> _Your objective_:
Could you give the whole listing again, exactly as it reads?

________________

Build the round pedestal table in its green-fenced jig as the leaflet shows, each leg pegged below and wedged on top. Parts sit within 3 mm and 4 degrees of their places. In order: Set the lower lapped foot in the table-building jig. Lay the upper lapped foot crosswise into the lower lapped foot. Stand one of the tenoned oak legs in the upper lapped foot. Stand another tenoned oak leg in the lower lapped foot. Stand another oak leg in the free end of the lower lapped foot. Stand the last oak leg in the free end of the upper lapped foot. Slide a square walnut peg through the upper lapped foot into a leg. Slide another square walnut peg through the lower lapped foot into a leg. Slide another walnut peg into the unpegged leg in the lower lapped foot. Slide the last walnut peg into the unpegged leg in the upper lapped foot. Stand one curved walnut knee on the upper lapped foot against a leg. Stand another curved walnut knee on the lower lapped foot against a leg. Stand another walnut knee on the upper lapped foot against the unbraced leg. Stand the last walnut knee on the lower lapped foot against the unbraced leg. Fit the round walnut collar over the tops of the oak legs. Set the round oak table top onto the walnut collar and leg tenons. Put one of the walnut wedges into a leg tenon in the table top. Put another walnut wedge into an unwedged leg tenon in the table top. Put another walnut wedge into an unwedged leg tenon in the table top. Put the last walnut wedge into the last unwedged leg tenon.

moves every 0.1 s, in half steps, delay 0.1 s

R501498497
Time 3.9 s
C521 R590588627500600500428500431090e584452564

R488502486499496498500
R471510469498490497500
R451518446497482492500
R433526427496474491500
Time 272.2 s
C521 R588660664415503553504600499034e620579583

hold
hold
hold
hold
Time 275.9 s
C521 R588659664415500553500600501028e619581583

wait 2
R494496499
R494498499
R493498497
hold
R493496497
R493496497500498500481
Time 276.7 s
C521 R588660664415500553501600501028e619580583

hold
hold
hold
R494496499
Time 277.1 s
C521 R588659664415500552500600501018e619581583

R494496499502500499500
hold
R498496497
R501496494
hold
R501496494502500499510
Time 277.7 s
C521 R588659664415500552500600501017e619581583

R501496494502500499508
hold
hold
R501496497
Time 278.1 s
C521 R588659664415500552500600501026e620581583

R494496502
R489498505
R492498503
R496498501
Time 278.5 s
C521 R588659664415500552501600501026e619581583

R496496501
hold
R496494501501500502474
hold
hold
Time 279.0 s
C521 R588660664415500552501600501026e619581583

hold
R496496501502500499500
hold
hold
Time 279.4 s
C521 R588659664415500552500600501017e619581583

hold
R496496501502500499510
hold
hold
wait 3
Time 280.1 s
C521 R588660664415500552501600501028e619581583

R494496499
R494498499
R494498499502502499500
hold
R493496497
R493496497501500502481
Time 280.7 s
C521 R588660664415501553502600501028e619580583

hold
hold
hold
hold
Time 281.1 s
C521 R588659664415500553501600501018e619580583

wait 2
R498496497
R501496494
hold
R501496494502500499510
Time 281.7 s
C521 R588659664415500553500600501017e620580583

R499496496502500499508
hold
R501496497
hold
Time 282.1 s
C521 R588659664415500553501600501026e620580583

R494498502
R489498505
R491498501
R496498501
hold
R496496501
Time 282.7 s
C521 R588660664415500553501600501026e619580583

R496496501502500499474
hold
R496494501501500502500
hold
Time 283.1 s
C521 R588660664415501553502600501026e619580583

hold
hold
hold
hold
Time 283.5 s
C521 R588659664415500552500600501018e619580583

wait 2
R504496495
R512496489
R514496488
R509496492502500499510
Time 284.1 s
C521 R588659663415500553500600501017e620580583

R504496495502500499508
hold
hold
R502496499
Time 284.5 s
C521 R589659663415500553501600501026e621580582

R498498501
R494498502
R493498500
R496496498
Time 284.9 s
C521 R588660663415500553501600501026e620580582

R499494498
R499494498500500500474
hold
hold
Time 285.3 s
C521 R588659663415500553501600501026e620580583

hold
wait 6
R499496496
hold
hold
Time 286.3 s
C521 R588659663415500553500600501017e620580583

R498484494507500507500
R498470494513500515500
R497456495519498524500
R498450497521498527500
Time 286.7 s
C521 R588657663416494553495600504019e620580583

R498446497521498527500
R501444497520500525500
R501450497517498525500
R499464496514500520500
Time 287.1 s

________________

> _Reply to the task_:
Build the round pedestal table in its green-fenced jig as the leaflet shows, each leg pegged below and wedged on top. Parts sit within 3 mm and 4 degrees of their places. In order: Set the lower lapped foot in the table-building jig. Lay the upper lapped foot crosswise into the lower lapped foot. Stand one of the tenoned oak legs in the upper lapped foot. Stand another tenoned oak leg in the lower lapped foot. Stand another oak leg in the free end of the lower lapped foot. Stand the last oak leg in the free end of the upper lapped foot. Slide a square walnut peg through the upper lapped foot into a leg. Slide another square walnut peg through the lower lapped foot into a leg. Slide another walnut peg into the unpegged leg in the lower lapped foot. Slide the last walnut peg into the unpegged leg in the upper lapped foot. Stand one curved walnut knee on the upper lapped foot against a leg. Stand another curved walnut knee on the lower lapped foot against a leg. Stand another walnut knee on the upper lapped foot against the unbraced leg. Stand the last walnut knee on the lower lapped foot against the unbraced leg. Fit the round walnut collar over the tops of the oak legs. Set the round oak table top onto the walnut collar and leg tenons. Put one of the walnut wedges into a leg tenon in the table top. Put another walnut wedge into an unwedged leg tenon in the table top. Put another walnut wedge into an unwedged leg tenon in the table top. Put the last walnut wedge into the last unwedged leg tenon.

moves every 0.1 s, in half steps, delay 0.1 s

R501498497
Time 3.9 s
C521 R590588627500600500428500431090e584452564

R488502486499496498500
R471510469498490497500
R451518446497482492500
R433526427496474491500
Time 272.2 s
C521 R588660664415503553504600499034e620579583

hold
hold
hold
hold
Time 275.9 s
C521 R588659664415500553500600501028e619581583

wait 2
R494496499
R494498499
R493498497
hold
R493496497
R493496497500498500481
Time 276.7 s
C521 R588660664415500553501600501028e619580583

hold
hold
hold
R494496499
Time 277.1 s
C521 R588659664415500552500600501018e619581583

R494496499502500499500
hold
R498496497
R501496494
hold
R501496494502500499510
Time 277.7 s
C521 R588659664415500552500600501017e619581583

R501496494502500499508
hold
hold
R501496497
Time 278.1 s
C521 R588659664415500552500600501026e620581583

R494496502
R489498505
R492498503
R496498501
Time 278.5 s
C521 R588659664415500552501600501026e619581583

R496496501
hold
R496494501501500502474
hold
hold
Time 279.0 s
C521 R588660664415500552501600501026e619581583

hold
R496496501502500499500
hold
hold
Time 279.4 s
C521 R588659664415500552500600501017e619581583

hold
R496496501502500499510
hold
hold
wait 3
Time 280.1 s
C521 R588660664415500552501600501028e619581583

R494496499
R494498499
R494498499502502499500
hold
R493496497
R493496497501500502481
Time 280.7 s
C521 R588660664415501553502600501028e619580583

hold
hold
hold
hold
Time 281.1 s
C521 R588659664415500553501600501018e619580583

wait 2
R498496497
R501496494
hold
R501496494502500499510
Time 281.7 s
C521 R588659664415500553500600501017e620580583

R499496496502500499508
hold
R501496497
hold
Time 282.1 s
C521 R588659664415500553501600501026e620580583

R494498502
R489498505
R491498501
R496498501
hold
R496496501
Time 282.7 s
C521 R588660664415500553501600501026e619580583

R496496501502500499474
hold
R496494501501500502500
hold
Time 283.1 s
C521 R588660664415501553502600501026e619580583

hold
hold
hold
hold
Time 283.5 s
C521 R588659664415500552500600501018e619580583

wait 2
R504496495
R512496489
R514496488
R509496492502500499510
Time 284.1 s
C521 R588659663415500553500600501017e620580583

R504496495502500499508
hold
hold
R502496499
Time 284.5 s
C521 R589659663415500553501600501026e621580582

R498498501
R494498502
R493498500
R496496498
Time 284.9 s
C521 R588660663415500553501600501026e620580582

R499494498
R499494498500500500474
hold
hold
Time 285.3 s
C521 R588659663415500553501600501026e620580583

hold
wait 6
R499496496
hold
hold
Time 286.3 s
C521 R588659663415500553500600501017e620580583

R498484494507500507500
R498470494513500515500
R497456495519498524500
R498450497521498527500
Time 286.7 s
C521 R588657663416494553495600504019e620580583

R498446497521498527500
R501444497520500525500
R501450497517498525500
R499464496514500520500
Time 287.1 s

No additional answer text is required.